In this example, there are 3 sampling transitions:

from state A, through the interfaces associated with A, and to either state B or state C

from state B, through the interfaces associated with B, and to either state A or state C

from state C, through the interfaces associated with C, and to either state A or state B

However, there are 6 analysis transitions: \(A\to B\), \(A\to C\), \(B\to A\), \(B\to C\), \(C\to A\), and \(C\to B\). Each sampling transition samples for two analysis transitions.

When you want a rate, you want the rate for the analysis transition. For example, you would typically want a rate for the \(A\to B\) process, not the \(A\to (B \text{ or } C)\) process, which is what the sampling transition would give you.
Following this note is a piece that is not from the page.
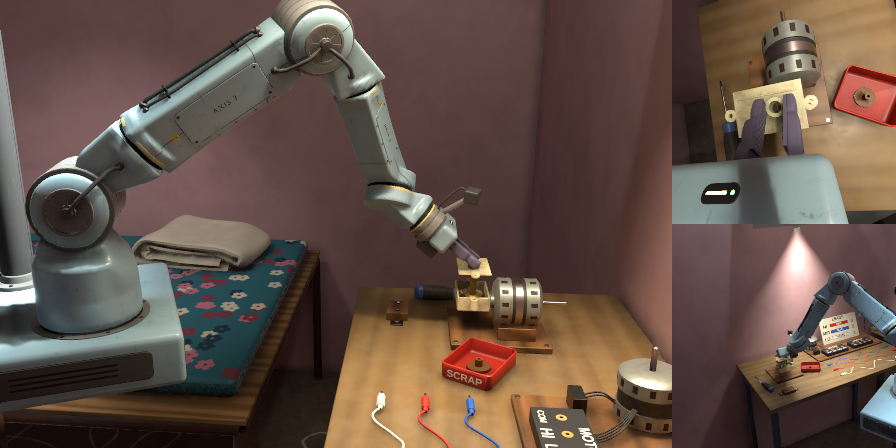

However, the sampling transitions can be much more efficient to sampling: the number of analysis transitions scales as the square of the number of states, while, in MSTIS, the number of sampling transitions scales linearly with (actually, is equal to) the number of states.

`MISTISNetworks`

, on the other hand, have a sampling
transition for each analysis transition. This can give the advantage of
allowing a better order parameter to be used as an approximation to very
different reaction coordinates coming from the same state. It also allows
you to focus on only a subset of the \(N^2\) possible transitions.

By distinguishing between sampling transitions and analysis transitions, OpenPathSampling makes it easy to allow this kind of flexibility in the underlying sampling style, while still making it very easy to set up a given kind of network with minimal code.